Although the First Amendment provides that Congress shall make no law abridging the freedom of speech, press or assembly, it has long been established that those freedoms themselves are dependent upon the power of constitutional government to survive. If it is to survive it must have power to protect itself against unlawful conduct and, under some circumstances, against incitements to commit unlawful acts. Freedom of speech thus does not comprehend the right to speak on any subject at any time.

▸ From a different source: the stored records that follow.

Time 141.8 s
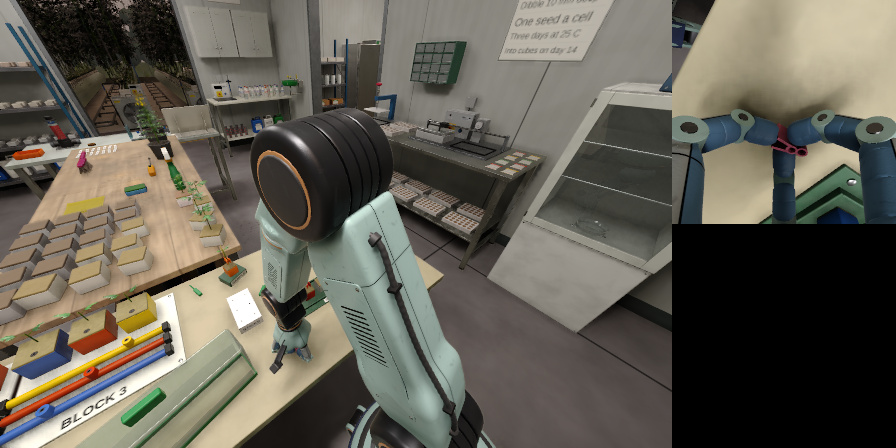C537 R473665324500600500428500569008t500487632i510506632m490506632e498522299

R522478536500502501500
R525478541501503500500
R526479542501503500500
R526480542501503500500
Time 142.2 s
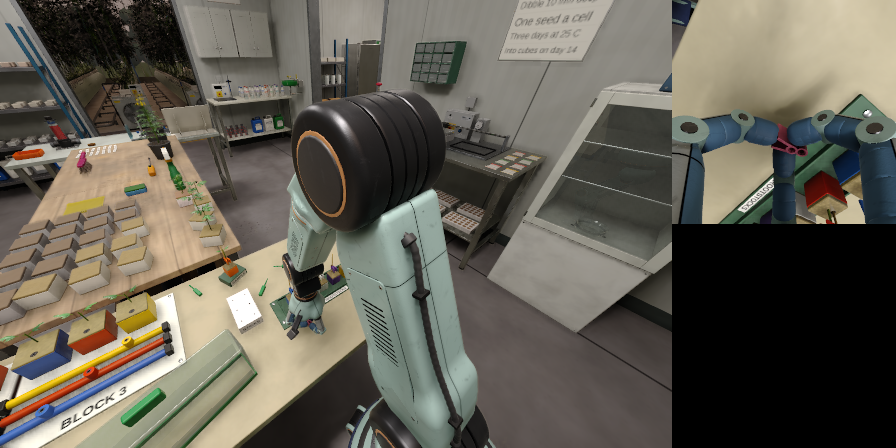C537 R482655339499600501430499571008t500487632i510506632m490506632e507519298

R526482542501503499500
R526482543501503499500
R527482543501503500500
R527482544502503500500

Government's interest here is not in preventing the dissemination of Communist doctrine or the holding of particular beliefs because it is feared that unlawful action will result therefrom if free speech is practiced. Its interest is in protecting the free flow of commerce from what Congress considers to be substantial evils of conduct that are not the products of speech at all. Section 9(h), in other words, does not interfere with speech because Congress fears the consequences of speech; it regulates harmful conduct which Congress has determined is carried on by persons who may be identified by their political affiliations and beliefs. The Board does not contend that political strikes, the substantive evil at which § 9(h) is aimed, are the present or impending products of advocacy of the doctrines of Communism or the expression of belief in overthrow of the Government by force. On the contrary, it points out that such strikes are called by persons who, so Congress has found, have the will and power to do so without advocacy or persuasion that seeks acceptance in the competition of the market. Speech may be fought with speech. Falsehoods and fallacies must be exposed, not suppressed, unless there is not sufficient time to avert the evil consequences of noxious doctrine by argument and education. That is the command of the First Amendment. But force may and must be met with force. Section 9(h) is designed to protect the public not against what Communists and others identified therein advocate or believe, but against what Congress has concluded they have done and are likely to do again.

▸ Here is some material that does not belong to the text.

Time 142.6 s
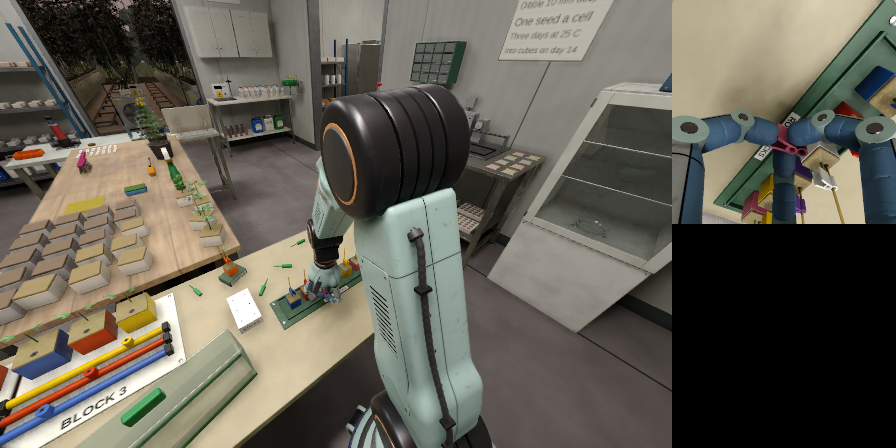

So far as the Schenck case itself is concerned, imminent danger of any substantive evil that Congress may prevent justifies the restriction of speech. Since that time, this Court has decided that, however great the likelihood that a substantive evil will result, restrictions on speech and press cannot be sustained unless the evil itself is "substantial" and "relatively serious," Brandeis, J., concurring in Whitney v. California, or sometimes "extremely serious," Bridges v. California. And it follows therefrom that even harmful conduct cannot justify restrictions upon speech unless substantial interests of society are at stake. But, in suggesting that the substantive evil must be serious and substantial, it was never the intention of this Court to lay down an absolutist test measured in terms of danger to the Nation. When the effect of a statute or ordinance upon the exercise of First Amendment freedoms is relatively small and the public interest to be protected is substantial, it is obvious that a rigid test requiring a showing of imminent danger to the security of the Nation is an absurdity.

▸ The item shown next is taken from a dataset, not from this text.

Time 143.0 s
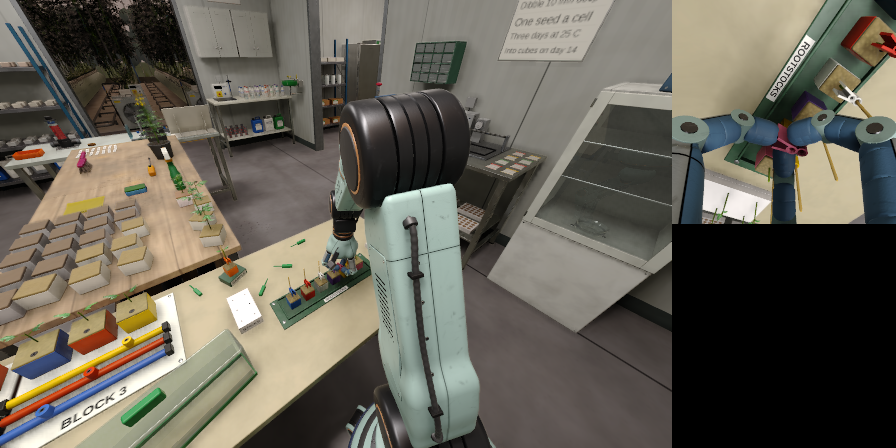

In essence, the problem is one of weighing the probable effects of the statute upon the free exercise of the right of speech and assembly against the congressional determination that political strikes are evils of conduct which cause substantial harm to interstate commerce and that Communists and others identified by § 9(h) pose continuing threats to that public interest when in positions of union leadership.

What of the effects of § 9(h) upon the rights of speech and assembly of those proscribed by its terms? The statute does not prevent or punish by criminal sanctions the making of a speech, the affiliation with any organization, or the holding of any belief. But, as we have noted, the fact that no direct restraint or punishment is imposed upon speech or assembly does not determine the free speech question. Under some circumstances, indirect "discouragements" undoubtedly have the same coercive effect upon the exercise of First Amendment rights as imprisonment, fines, injunctions or taxes. A requirement that adherents of particular religious faiths or political parties wear identifying arm-bands, for example, is obviously of this nature.

But we have here no statute which is either frankly aimed at the suppression of dangerous ideas, nor one which, although ostensibly aimed at the regulation of conduct, may actually "be made the instrument of arbitrary suppression of free expression of views."

In this legislation, Congress did not restrain the activities of the Communist Party as a political organization; nor did it attempt to stifle beliefs. Section 9(h) touches only a relative handful of persons, leaving the great majority of persons of the identified affiliations and beliefs completely free from restraint. And it leaves those few who are affected free to maintain their affiliations and beliefs subject only to possible loss of positions which Congress has concluded are being abused to the injury of the public by members of the described groups.